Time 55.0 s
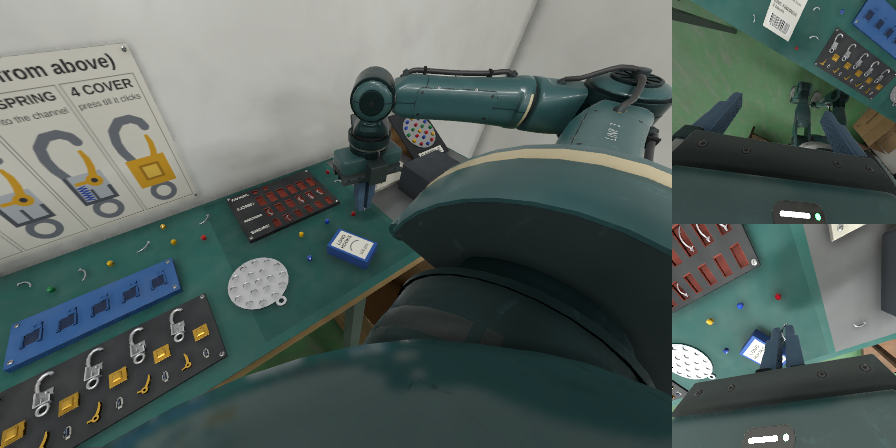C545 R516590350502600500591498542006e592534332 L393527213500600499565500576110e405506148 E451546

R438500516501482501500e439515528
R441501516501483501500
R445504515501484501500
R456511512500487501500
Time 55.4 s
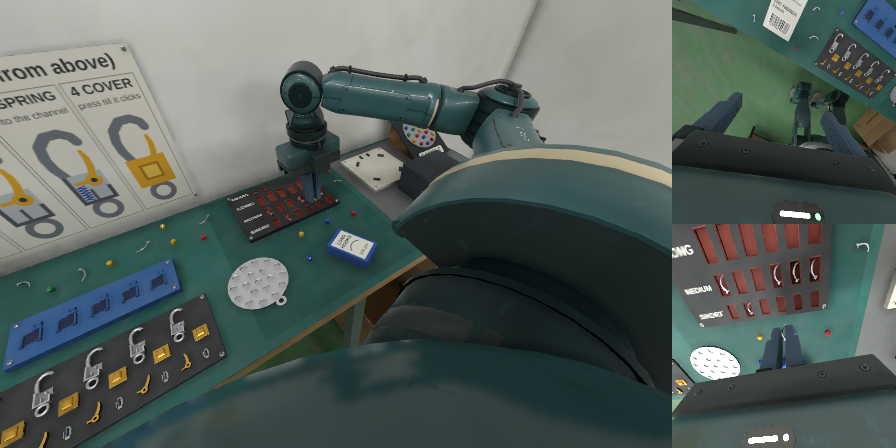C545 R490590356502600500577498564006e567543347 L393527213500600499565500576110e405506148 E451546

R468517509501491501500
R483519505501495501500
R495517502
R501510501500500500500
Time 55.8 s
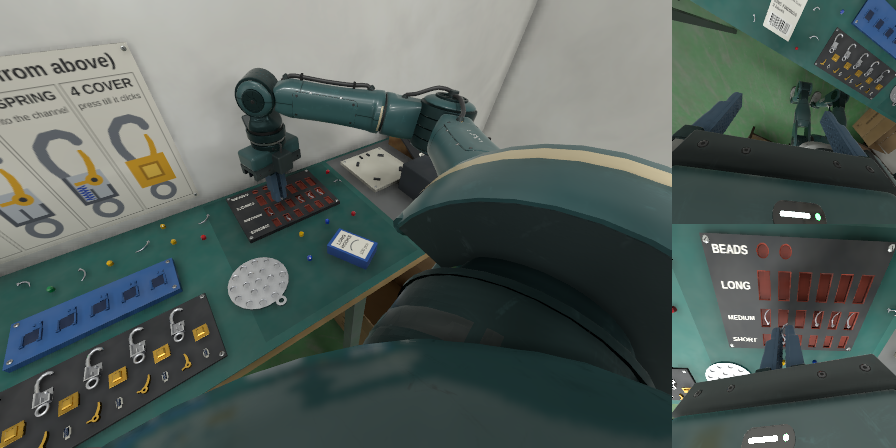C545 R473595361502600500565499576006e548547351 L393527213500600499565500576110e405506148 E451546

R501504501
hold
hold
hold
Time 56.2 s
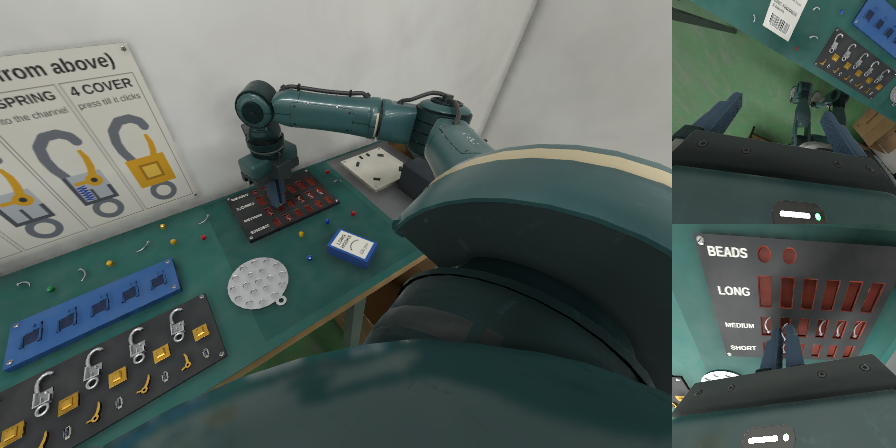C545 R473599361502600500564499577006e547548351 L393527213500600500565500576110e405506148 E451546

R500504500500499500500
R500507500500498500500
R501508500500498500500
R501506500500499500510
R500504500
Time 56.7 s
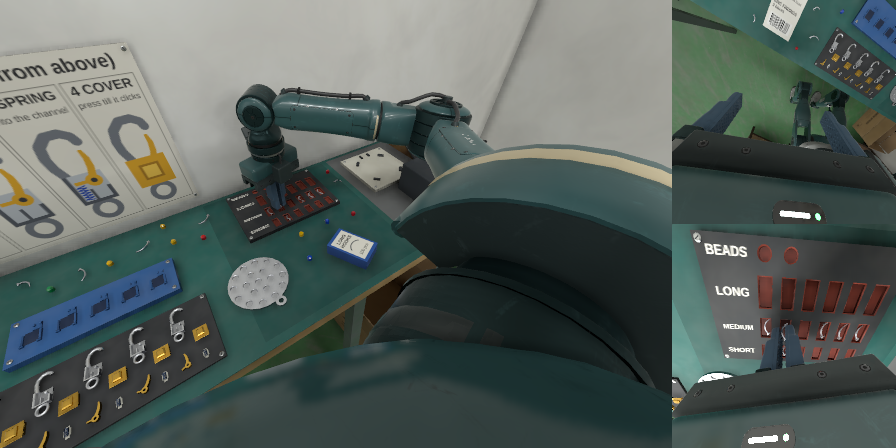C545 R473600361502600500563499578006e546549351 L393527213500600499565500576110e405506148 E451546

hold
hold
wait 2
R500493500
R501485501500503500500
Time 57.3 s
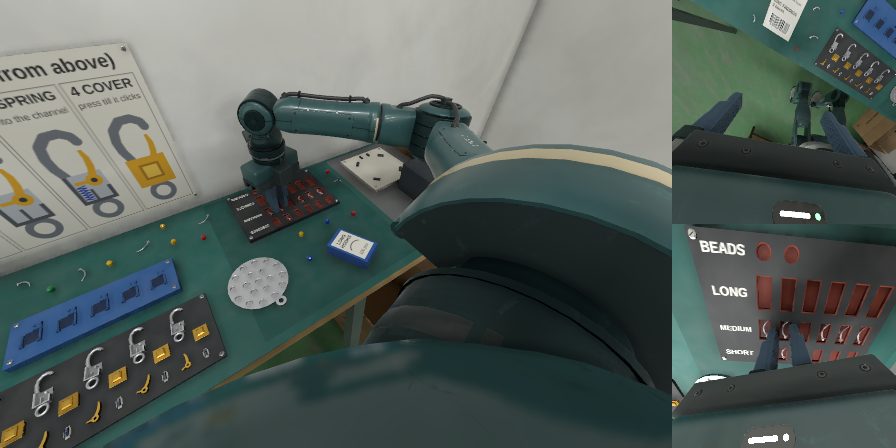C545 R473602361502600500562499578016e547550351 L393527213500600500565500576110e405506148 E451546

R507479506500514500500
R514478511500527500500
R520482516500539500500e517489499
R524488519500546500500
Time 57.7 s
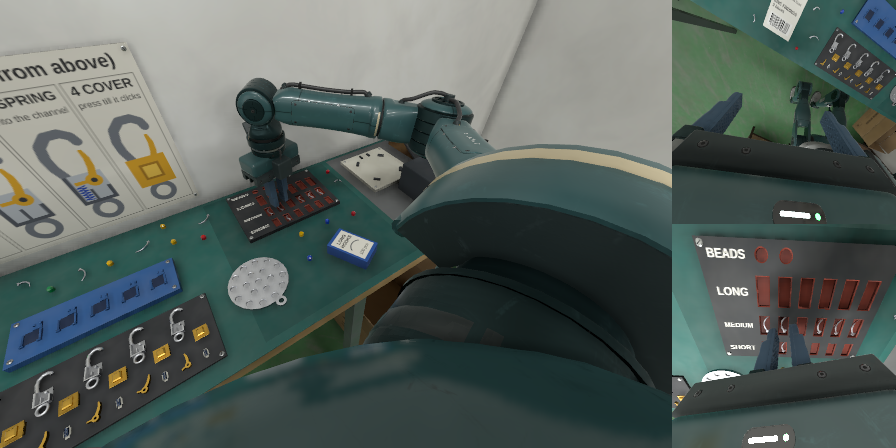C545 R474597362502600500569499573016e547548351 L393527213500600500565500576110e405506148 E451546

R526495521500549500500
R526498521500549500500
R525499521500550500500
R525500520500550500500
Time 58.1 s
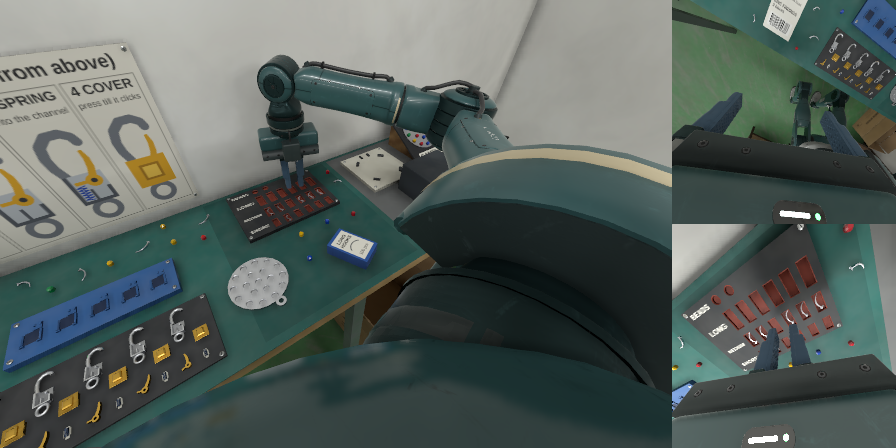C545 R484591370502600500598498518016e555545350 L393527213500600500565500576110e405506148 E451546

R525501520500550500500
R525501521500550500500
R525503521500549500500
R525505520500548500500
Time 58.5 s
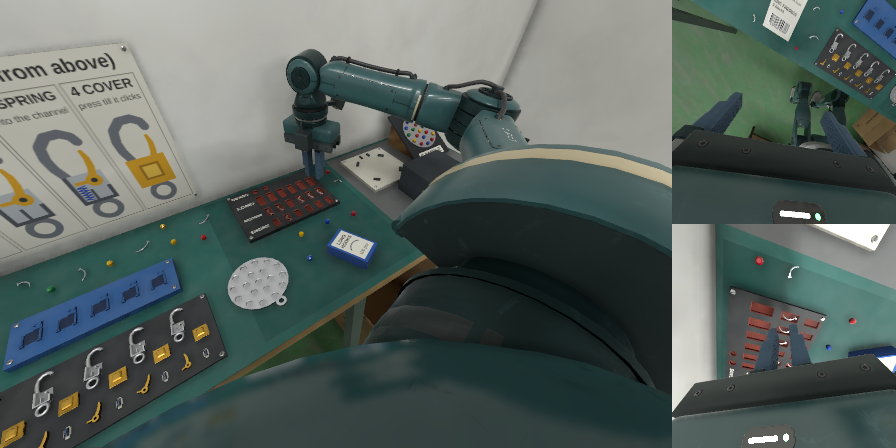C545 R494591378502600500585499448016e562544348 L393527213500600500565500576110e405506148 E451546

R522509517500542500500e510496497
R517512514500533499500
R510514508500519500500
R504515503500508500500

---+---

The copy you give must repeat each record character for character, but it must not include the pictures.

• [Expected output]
Time 55.0 s
C545 R516590350502600500591498542006e592534332 L393527213500600499565500576110e405506148 E451546

R438500516501482501500e439515528
R441501516501483501500
R445504515501484501500
R456511512500487501500
Time 55.4 s
C545 R490590356502600500577498564006e567543347 L393527213500600499565500576110e405506148 E451546

R468517509501491501500
R483519505501495501500
R495517502
R501510501500500500500
Time 55.8 s
C545 R473595361502600500565499576006e548547351 L393527213500600499565500576110e405506148 E451546

R501504501
hold
hold
hold
Time 56.2 s
C545 R473599361502600500564499577006e547548351 L393527213500600500565500576110e405506148 E451546

R500504500500499500500
R500507500500498500500
R501508500500498500500
R501506500500499500510
R500504500
Time 56.7 s
C545 R473600361502600500563499578006e546549351 L393527213500600499565500576110e405506148 E451546

hold
hold
wait 2
R500493500
R501485501500503500500
Time 57.3 s
C545 R473602361502600500562499578016e547550351 L393527213500600500565500576110e405506148 E451546

R507479506500514500500
R514478511500527500500
R520482516500539500500e517489499
R524488519500546500500
Time 57.7 s
C545 R474597362502600500569499573016e547548351 L393527213500600500565500576110e405506148 E451546

R526495521500549500500
R526498521500549500500
R525499521500550500500
R525500520500550500500
Time 58.1 s
C545 R484591370502600500598498518016e555545350 L393527213500600500565500576110e405506148 E451546

R525501520500550500500
R525501521500550500500
R525503521500549500500
R525505520500548500500
Time 58.5 s
C545 R494591378502600500585499448016e562544348 L393527213500600500565500576110e405506148 E451546

R522509517500542500500e510496497
R517512514500533499500
R510514508500519500500
R504515503500508500500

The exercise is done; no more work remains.